In the meantime, Arthur had disposed of his third bandit. The fourth eluded his sword. Even as Arthur lunged for him again, the man seized his fallen comrade's horse and swung up onto its back.

He urged it forward, clearly intending to trample Arthur beneath its hooves. At that range, Arthur had no chance of evading it. Merlin raised his hand again, his panicked brain scrambling for a spell that would save Arthur without giving himself away.

Suddenly a fireball swirled up from the campfire. It hovered in the air, and then smashed into the last bandit. Howling, he fell from the horse and writhed on the forest floor in an effort to extinguish his burning clothes.

A moment later he stilled under Arthur's sword.
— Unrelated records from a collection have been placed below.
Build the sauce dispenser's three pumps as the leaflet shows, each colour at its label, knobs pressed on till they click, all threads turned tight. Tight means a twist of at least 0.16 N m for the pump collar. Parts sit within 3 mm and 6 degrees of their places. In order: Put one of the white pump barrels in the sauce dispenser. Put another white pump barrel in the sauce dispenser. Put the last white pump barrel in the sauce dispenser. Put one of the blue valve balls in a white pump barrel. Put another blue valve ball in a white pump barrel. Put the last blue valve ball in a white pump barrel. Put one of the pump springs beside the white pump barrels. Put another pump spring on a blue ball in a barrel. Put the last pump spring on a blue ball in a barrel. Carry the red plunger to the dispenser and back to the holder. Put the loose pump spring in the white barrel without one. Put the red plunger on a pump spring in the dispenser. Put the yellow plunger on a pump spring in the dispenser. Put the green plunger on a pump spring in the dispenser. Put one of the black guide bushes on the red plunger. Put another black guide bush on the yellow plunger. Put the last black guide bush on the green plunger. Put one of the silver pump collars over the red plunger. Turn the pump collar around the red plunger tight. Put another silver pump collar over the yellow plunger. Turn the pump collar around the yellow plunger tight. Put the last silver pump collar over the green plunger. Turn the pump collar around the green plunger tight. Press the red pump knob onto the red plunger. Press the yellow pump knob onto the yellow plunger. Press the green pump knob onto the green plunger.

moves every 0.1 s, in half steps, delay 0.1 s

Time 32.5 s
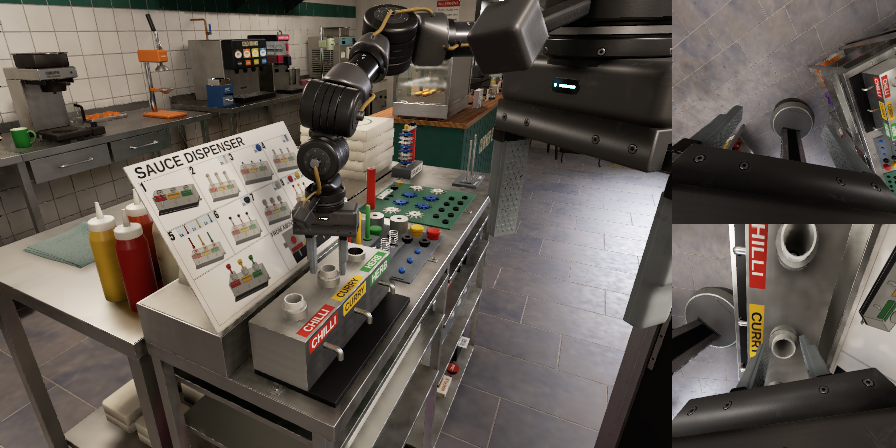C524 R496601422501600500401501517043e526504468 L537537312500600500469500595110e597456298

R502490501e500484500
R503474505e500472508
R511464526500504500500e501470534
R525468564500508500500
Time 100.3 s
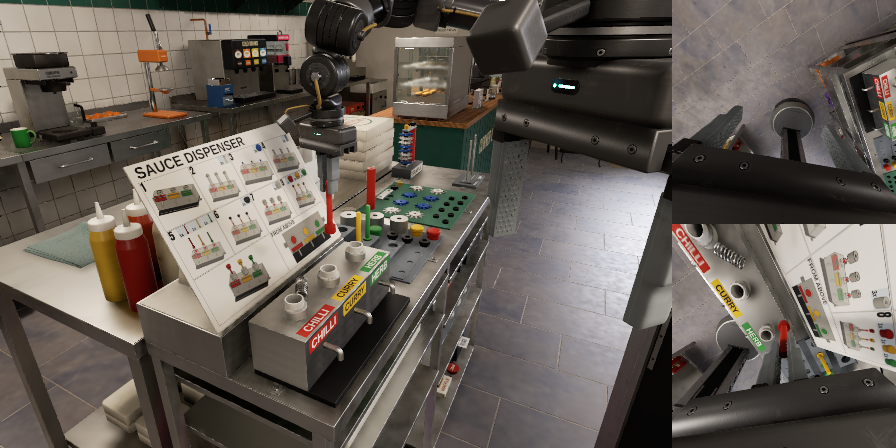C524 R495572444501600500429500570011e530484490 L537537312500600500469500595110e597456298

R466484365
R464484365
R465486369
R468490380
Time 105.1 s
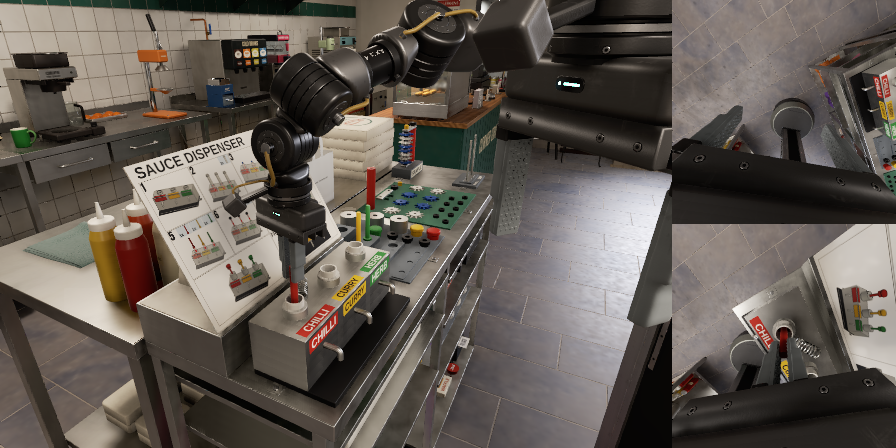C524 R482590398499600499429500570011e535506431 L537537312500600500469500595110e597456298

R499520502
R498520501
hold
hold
Quiet fell again, except for the cheerful crackle of the fire and the fading ruckus of the frightened horses fleeing into the night.

Arthur turned around to stare at Merlin with shock. "What the hell?"

Merlin looked back with equal surprise. He had not done that. He was almost completely sure he had not done that.

A rustle to their left made them both turn to look. Merlin relaxed as he saw Niniane step out from her hiding place again. He had almost forgotten that she might still be nearby, though he was grateful that she had been.

Arthur only tensed more, swinging his sword around to point it at Niniane. "You must be the sorcerer," he growled.

"If you mean the sorcerer who just saved your life, then I suppose I am," she said, taking a cautious step back. "From your manners, you must be the prince."

"I am Prince Arthur of Camelot," Arthur replied, still wary but not yet homicidal.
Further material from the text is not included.